The Beatles: The reunion

With John Lennon gone, a reunion album isn't really a reunion

The much-touted ”virtual” reunion of the Fab Four last month produced one completed song, some incidental music for a TV documentary-and a wave of unease at the notion that John Lennon is dead and gone and recording in England. Of course, Beatlemaniacs are thrilled to hear that the Lennon- McCartney collaboration ”Free as a Bird” will be included on the soundtrack for The Beatles Anthology, a 10-part BBC documentary set to premiere in Britain later this year. But even fans and musicians who cherish the Beatles are wondering out loud if all you need is love, Paul, George, Ringo, and a 17- year-old audiotape of John provided by Yoko Ono.

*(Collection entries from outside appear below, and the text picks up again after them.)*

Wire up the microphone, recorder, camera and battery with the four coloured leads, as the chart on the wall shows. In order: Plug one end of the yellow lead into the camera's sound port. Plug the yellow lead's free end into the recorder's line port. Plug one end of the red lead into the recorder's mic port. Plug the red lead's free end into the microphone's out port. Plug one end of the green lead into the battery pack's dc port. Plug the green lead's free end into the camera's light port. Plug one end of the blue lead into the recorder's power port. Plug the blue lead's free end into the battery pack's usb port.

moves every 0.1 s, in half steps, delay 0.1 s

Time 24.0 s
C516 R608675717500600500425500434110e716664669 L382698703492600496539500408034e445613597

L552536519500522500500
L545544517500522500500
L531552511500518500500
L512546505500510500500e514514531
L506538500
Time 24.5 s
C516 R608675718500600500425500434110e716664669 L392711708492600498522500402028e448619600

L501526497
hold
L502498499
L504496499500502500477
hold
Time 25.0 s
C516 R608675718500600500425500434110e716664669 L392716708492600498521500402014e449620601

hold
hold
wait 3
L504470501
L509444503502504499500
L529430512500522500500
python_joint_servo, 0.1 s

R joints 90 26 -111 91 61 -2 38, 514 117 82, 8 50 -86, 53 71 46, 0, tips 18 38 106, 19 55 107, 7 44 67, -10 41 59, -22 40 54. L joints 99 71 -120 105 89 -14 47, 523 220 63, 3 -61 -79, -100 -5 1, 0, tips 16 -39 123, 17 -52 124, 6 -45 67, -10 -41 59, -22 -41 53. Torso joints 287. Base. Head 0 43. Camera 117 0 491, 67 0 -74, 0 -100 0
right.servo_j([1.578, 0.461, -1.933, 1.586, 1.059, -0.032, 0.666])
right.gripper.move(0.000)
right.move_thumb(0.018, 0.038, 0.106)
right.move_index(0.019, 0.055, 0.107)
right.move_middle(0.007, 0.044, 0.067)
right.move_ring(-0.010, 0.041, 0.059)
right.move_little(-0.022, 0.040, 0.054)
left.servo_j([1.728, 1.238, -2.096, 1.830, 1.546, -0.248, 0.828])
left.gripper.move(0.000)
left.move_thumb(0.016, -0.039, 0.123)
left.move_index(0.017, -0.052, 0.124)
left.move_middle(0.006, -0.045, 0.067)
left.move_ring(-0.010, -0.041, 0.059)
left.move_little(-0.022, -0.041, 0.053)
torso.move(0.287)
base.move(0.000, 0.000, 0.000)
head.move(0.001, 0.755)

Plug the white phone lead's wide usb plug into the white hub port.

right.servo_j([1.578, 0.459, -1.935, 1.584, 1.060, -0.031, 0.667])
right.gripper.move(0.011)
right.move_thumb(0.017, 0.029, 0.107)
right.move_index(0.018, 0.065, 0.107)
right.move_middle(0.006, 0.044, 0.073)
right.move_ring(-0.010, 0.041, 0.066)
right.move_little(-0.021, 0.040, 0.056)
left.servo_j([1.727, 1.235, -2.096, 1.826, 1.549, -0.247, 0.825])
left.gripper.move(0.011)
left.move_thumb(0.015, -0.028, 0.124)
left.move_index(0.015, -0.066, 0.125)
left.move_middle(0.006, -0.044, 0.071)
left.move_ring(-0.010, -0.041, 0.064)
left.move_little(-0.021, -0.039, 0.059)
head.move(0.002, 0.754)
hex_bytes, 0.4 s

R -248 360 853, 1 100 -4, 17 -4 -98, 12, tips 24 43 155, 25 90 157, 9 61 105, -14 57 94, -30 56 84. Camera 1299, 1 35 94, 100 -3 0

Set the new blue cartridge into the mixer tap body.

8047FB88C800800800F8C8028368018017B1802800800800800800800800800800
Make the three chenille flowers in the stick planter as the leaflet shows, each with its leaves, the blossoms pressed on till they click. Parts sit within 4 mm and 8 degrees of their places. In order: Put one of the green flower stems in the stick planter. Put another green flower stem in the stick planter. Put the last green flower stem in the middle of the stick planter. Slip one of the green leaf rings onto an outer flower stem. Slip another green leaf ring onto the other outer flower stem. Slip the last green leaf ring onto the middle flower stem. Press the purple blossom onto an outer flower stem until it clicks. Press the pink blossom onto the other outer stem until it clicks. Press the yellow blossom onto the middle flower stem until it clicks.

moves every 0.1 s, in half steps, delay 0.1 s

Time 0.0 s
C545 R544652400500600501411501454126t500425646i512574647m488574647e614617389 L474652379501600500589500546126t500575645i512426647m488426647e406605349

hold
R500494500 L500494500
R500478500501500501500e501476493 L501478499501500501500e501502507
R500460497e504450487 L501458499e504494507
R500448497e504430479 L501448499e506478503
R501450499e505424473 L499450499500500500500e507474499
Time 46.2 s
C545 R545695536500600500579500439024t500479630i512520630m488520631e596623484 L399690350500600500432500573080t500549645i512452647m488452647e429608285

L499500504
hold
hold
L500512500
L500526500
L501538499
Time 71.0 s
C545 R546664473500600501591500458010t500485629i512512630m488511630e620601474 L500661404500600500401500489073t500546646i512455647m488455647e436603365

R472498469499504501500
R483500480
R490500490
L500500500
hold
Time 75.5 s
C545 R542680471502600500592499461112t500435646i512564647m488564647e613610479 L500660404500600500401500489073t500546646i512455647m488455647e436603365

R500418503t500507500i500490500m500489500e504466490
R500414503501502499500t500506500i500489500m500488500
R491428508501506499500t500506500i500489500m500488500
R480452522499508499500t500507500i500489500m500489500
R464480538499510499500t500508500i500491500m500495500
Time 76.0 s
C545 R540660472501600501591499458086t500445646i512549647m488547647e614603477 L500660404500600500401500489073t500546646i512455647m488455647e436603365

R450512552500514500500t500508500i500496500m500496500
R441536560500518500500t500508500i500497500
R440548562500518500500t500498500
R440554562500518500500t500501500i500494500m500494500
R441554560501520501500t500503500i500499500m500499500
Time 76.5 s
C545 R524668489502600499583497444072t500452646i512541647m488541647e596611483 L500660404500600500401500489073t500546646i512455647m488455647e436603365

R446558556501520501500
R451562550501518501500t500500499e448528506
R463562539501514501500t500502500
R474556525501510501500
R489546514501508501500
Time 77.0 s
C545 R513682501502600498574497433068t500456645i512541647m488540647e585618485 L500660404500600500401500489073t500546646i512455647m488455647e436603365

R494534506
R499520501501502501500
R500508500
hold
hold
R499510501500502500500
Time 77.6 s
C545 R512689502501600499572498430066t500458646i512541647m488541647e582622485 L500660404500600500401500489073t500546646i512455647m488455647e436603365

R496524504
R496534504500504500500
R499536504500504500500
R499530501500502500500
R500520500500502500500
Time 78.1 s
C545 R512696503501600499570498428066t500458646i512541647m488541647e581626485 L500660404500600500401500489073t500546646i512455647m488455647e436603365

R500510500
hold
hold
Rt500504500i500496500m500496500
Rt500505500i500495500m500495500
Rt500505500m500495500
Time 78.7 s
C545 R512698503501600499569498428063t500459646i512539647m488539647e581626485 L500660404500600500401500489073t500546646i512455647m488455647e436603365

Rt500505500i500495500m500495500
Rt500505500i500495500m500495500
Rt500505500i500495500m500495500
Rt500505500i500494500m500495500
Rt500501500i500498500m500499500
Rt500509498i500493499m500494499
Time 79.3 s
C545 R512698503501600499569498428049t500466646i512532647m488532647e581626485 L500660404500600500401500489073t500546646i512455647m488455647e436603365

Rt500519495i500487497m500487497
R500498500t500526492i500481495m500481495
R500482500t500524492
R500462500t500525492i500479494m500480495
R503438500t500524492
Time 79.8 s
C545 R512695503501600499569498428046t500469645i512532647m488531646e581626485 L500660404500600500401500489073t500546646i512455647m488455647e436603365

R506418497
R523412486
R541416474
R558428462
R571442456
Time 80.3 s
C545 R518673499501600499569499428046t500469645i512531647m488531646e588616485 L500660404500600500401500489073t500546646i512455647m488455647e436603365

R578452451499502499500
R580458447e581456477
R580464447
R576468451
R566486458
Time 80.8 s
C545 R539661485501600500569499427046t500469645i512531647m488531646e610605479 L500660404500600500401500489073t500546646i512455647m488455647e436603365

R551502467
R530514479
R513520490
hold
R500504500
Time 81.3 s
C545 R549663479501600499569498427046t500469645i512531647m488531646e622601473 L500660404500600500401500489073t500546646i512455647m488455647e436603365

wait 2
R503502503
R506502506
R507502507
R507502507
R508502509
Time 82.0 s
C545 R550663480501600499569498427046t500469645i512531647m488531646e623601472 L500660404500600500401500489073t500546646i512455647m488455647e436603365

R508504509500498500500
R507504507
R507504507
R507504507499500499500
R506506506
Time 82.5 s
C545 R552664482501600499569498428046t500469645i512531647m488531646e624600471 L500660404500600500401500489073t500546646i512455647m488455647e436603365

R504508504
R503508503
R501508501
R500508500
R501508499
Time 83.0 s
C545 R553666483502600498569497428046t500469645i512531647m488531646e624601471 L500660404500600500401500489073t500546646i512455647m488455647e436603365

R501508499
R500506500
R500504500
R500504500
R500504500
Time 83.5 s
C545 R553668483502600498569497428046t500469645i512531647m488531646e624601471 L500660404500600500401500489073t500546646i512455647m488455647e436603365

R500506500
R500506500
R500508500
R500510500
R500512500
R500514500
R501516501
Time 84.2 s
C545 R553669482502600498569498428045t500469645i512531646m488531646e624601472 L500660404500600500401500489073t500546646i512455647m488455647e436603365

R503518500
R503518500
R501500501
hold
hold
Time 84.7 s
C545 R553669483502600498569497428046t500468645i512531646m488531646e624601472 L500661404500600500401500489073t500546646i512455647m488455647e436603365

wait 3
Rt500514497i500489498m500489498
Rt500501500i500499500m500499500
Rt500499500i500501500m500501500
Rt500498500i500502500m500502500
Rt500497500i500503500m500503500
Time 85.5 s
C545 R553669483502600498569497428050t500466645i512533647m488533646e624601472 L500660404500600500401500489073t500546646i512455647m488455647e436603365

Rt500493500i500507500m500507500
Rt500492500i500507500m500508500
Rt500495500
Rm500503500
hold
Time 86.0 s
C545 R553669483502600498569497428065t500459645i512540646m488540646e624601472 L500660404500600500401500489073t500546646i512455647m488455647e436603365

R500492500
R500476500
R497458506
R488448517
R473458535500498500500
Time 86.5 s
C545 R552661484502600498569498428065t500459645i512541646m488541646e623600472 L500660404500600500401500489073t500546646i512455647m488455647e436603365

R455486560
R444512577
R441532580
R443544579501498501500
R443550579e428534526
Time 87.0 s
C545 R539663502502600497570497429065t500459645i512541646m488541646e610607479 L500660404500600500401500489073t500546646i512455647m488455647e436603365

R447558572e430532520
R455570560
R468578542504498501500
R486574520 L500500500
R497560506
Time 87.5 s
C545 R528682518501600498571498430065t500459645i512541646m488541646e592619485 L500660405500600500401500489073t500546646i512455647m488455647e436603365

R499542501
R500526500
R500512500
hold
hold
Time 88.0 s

According to Charles Rosenay, publisher of the New Haven, Conn.- based Beatles fanzine Good Day Sunshine, ”Free as a Bird,” a ballad celebrating the joys of home life, ”sounds very Beatles-esque.” Rosenay says the finished song has Lennon, Harrison, and McCartney alternating vocals as well as filling in harmonies and instrumental parts and includes ”a backwards vocal bit from John” and a verse McCartney added to the lyrics Lennon wrote in 1977—three years before his death.

”It’s wonderful that this is happening, as long as this doesn’t come out as a Beatles song,” says Rosenay. ”Because to us, without John Lennon, it’s not the Beatles.”

Others are even blunter. ”It’s just another example of old geezers clogging up the rock & roll system,” says Jim Ellison of the Beatles-influenced band Material Issue. Adds Jeff McDonald of the punk-pop band Redd Kross, ”To me, the Beatles are the only group with a perfect track record. To muddle this up with new recordings would be a crime, not unlike gluing arms to the Venus de Milo.”